This portion of the article is most important:
What is interesting to me about the Obama speech was the lack of mention of the mandate from the American people that the Republicans were motivated by. This is not a new argument by any means as Obama has been railing against the wealthy since before he has gotten into office. Moreover as he divided the country and tried to turn citizen against citizen he raided the treasury running up trillions of dollars of debt which is not paid for.
President Obama was supposed to be announcing an important compromise, as he put it, on tax policy. Normally a president, having agreed with the opposition on something big, would go through certain expected motions. He would laud the specific virtues of the plan, show graciousness toward the negotiators on the other side—graciousness implies that you won—and refer respectfully to potential critics as people who'll surely come around once they are fully exposed to the deep merits of the plan.
Instead Mr. Obama said, essentially, that he hates the deal he just agreed to, hates the people he made the deal with, and hates even more the people who'll criticize it. His statement was startling in the breadth of its animosity. Republicans are "hostage takers" who worship a "holy grail" of "tax cuts for the wealthy." "That seems to be their central economic doctrine."
Class warfare is mostly effective when a country has classes. But when a person who sweeps floors in a company can move up the ladder to take virtually any position and make any amount of money, the idea fails.
Other problems with the Democratic position include the idea that tax rate cuts are the same as tax cuts. The private sector generally increases their income in proportion to the amount of capital or money they have and they often compound the gains.
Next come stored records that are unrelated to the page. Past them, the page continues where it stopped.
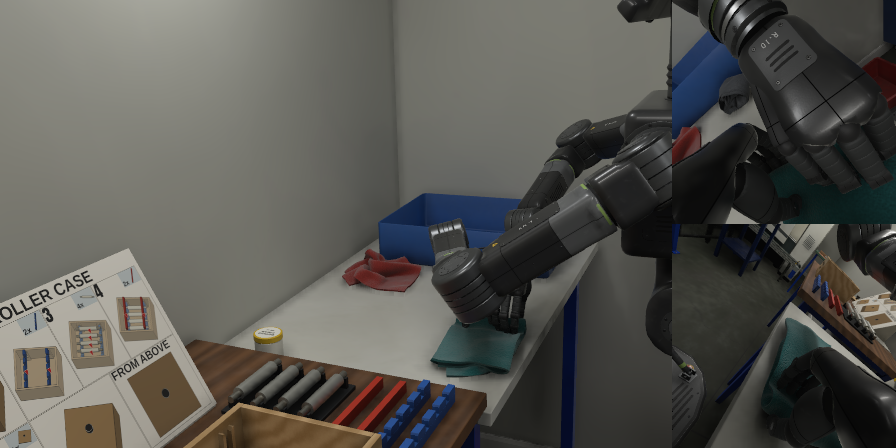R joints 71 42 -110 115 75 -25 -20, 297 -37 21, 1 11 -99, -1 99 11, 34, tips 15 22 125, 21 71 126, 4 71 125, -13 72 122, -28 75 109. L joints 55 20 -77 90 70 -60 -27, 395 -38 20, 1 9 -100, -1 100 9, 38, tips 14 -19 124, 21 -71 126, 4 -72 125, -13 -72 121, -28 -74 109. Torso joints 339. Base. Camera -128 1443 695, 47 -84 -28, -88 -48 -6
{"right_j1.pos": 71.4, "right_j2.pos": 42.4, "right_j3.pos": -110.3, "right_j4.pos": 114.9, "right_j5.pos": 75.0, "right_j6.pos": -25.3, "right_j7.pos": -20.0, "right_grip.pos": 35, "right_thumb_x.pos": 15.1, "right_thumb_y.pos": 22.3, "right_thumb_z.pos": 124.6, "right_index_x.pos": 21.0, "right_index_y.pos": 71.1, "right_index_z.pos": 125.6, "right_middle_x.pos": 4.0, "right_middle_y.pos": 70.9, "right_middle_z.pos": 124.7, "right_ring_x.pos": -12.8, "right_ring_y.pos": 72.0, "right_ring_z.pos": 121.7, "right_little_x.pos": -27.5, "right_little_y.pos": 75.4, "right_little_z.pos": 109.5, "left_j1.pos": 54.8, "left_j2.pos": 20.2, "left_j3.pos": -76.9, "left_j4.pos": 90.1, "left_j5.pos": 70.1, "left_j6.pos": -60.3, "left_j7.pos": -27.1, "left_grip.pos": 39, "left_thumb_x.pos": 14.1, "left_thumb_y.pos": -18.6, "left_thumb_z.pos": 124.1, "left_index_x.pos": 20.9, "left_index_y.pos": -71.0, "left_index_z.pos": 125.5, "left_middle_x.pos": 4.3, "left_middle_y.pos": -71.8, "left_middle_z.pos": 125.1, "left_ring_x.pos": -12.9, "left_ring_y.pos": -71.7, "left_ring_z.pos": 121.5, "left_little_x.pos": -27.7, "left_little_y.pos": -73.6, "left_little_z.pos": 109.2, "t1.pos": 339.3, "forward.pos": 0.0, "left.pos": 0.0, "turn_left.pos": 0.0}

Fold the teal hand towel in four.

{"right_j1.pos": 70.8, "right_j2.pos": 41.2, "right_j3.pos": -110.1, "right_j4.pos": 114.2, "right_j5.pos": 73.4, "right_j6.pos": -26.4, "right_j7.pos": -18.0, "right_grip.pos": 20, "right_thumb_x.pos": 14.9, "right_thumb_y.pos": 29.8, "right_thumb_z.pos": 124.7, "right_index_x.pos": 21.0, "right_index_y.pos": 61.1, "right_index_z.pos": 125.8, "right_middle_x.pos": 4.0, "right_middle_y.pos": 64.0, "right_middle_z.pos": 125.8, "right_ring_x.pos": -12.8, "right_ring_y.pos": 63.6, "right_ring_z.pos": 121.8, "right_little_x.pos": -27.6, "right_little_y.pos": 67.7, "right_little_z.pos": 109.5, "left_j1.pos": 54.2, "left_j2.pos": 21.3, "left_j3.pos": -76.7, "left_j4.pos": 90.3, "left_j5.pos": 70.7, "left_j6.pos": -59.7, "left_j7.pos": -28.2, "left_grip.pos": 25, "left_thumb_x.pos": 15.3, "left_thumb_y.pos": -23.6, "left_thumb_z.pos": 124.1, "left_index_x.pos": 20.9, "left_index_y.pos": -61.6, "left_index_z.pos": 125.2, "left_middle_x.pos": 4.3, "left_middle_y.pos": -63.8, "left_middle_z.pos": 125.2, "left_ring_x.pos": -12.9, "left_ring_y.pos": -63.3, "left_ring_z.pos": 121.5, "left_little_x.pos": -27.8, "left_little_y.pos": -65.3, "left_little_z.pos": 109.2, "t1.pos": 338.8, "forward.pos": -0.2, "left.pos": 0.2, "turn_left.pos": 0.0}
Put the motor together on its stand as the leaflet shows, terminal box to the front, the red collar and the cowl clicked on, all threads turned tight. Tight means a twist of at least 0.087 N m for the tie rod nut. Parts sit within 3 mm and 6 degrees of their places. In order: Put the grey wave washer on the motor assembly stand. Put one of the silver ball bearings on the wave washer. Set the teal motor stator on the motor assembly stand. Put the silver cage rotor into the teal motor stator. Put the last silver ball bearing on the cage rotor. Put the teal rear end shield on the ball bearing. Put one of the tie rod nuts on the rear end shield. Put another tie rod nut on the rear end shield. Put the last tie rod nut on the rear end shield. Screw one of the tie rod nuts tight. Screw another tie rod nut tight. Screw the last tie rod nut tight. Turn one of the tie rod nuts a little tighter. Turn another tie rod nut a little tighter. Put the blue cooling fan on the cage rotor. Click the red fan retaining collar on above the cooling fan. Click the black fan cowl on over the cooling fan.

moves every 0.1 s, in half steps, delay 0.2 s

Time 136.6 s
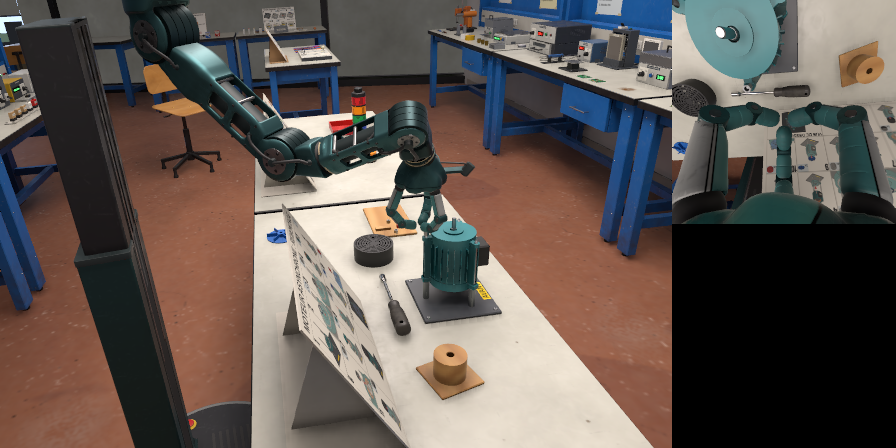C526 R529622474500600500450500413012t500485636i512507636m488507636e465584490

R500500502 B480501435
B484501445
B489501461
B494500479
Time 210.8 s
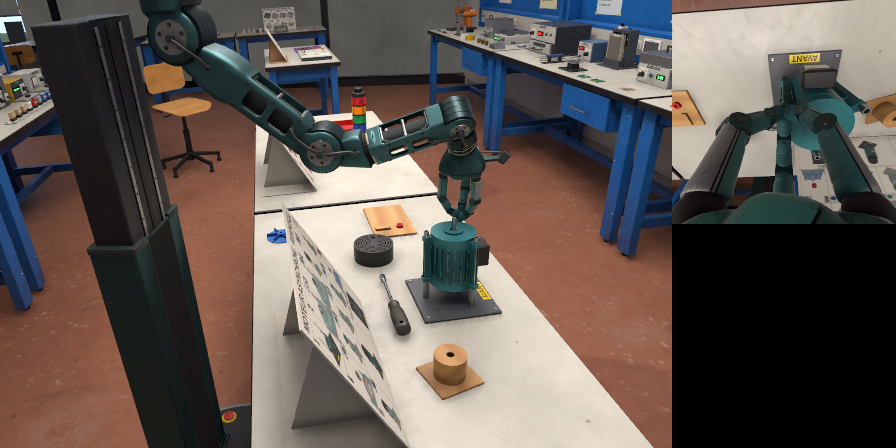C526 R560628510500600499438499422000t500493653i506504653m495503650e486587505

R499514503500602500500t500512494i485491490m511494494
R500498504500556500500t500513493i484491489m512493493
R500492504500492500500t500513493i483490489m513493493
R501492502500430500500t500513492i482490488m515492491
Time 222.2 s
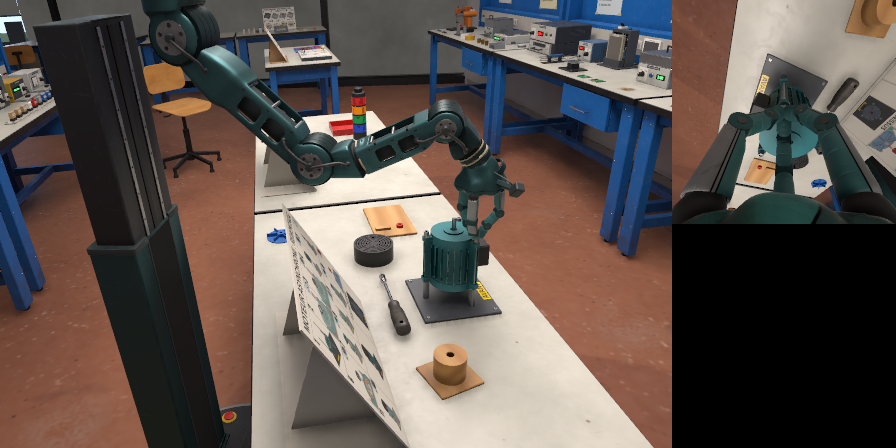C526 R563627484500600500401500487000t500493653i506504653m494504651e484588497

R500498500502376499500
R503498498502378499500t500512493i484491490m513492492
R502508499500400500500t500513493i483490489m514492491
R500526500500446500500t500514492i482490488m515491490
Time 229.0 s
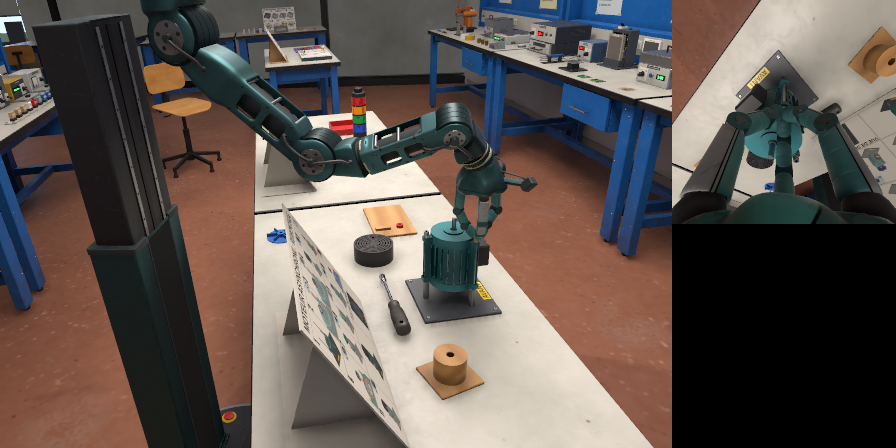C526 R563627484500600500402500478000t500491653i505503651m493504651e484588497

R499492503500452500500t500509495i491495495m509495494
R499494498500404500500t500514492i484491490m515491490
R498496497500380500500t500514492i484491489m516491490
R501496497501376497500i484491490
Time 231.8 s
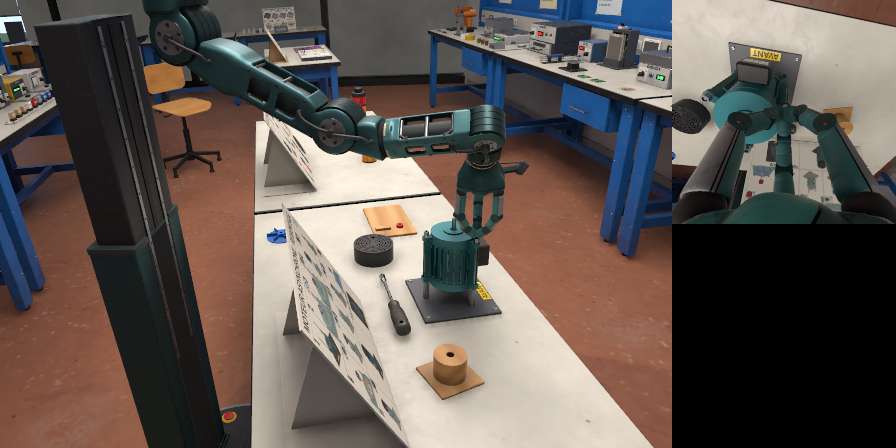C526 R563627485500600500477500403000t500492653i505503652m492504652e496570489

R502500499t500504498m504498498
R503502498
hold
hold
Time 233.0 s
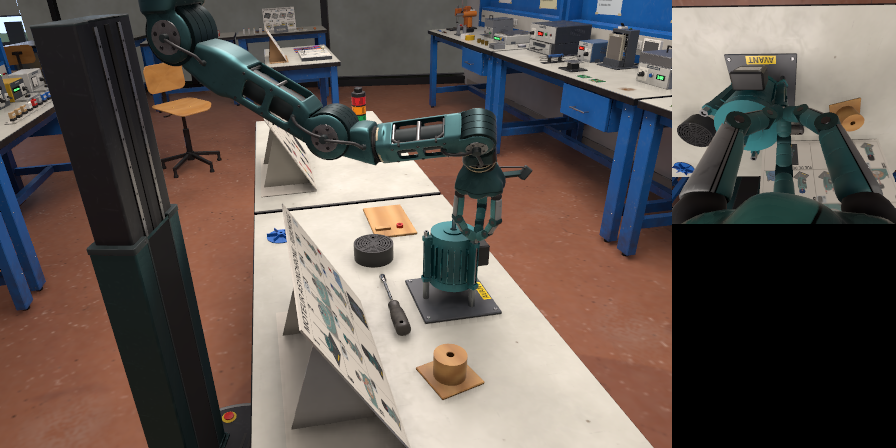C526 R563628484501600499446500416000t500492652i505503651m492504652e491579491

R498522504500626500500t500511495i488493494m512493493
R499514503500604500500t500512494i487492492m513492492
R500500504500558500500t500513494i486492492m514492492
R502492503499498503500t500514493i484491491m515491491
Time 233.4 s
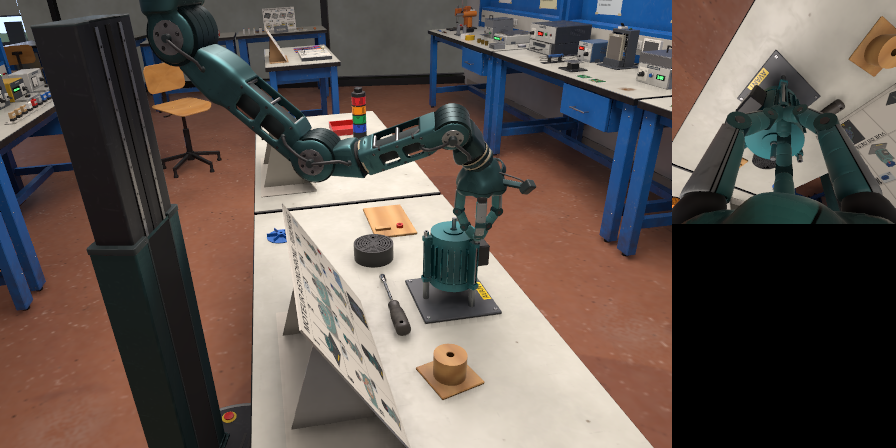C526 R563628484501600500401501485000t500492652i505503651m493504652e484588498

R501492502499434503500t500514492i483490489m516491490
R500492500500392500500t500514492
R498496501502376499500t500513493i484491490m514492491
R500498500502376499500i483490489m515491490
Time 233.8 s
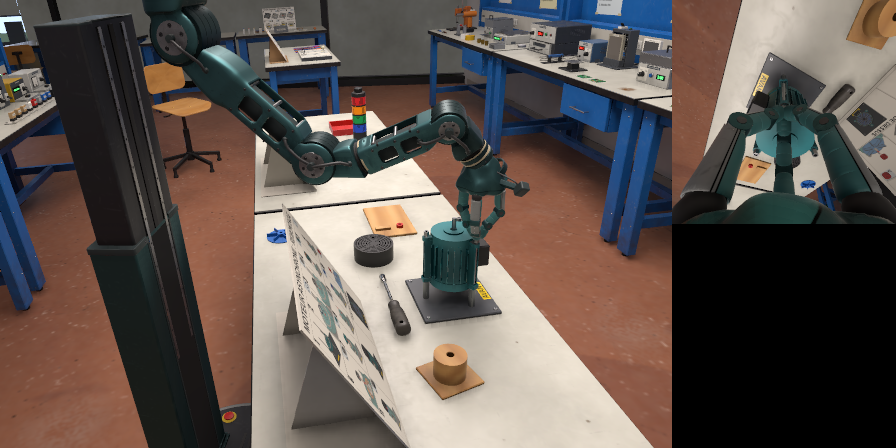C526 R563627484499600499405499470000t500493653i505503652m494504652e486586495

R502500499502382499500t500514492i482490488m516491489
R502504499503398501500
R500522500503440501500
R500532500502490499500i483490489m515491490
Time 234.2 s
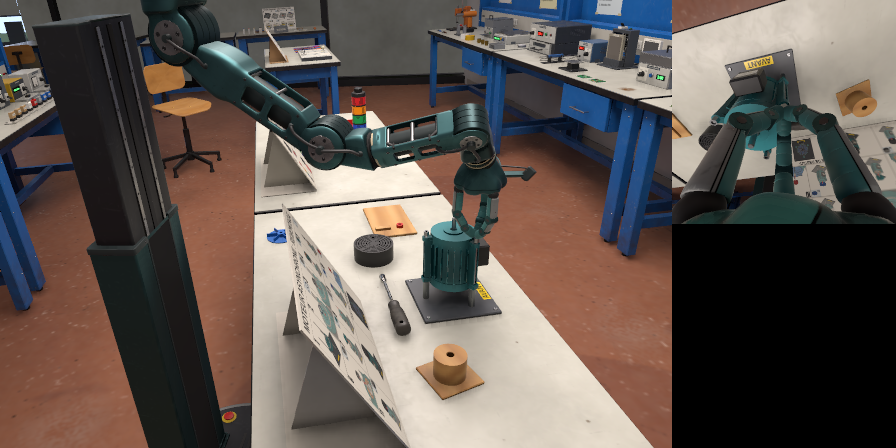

So if more money is left in the private sector because tax rates are lower, there is more future income to tax.
If the government gets it you can be assured some of it will find its way to wasteful programs like $2.5M for potato research, etc.
Moreover, Democrats constantly discuss tax cuts for the rich and they twist words when the proper way of saying what is happening would be tax rate increases. After all, the tax rates have been the same for ten years, any increase is exactly that.
And their obsession with millionaires and billionaires is fascinating. These people are the ones who invest their money and put it in the banks which in-turn lend the money out to others who want to purchase homes, vehicles and launch new businesses.
These are the people who funded Google, Facebook, Twitter and virtually all other start-ups which needed money.
Would you rather have money distributed via investments to hot new startups keeping the US competitive or leaked out to criminals via Medicare fraud?
Finally, there is absolutely no correlation between what the government raises in revenue and what it spends. Regardless of the tax rate, the government is the absolute worst place for money to go. It is a giant sink hole of incompetence, wrapped around a special interest core where dollars allegedly used for the good of the poor keep them poor or make them poorer. The best intentions of those people who want to increase taxes on anyone do not coincide with the benefits they hope to attain via income redistribution which never achieves the desired effect.
This is a consistent theme and the answer is always the same... We need to spend more.
In closing, only in the mind of a college professor with zero business experience does the logic of taking money from the private sector to spur private sector jobs compute. How could taking a billion dollars out of investment funds and savings accounts create jobs? Especially when some of this money will be spent on hiring new regulators to increase the size of government which is already far too large.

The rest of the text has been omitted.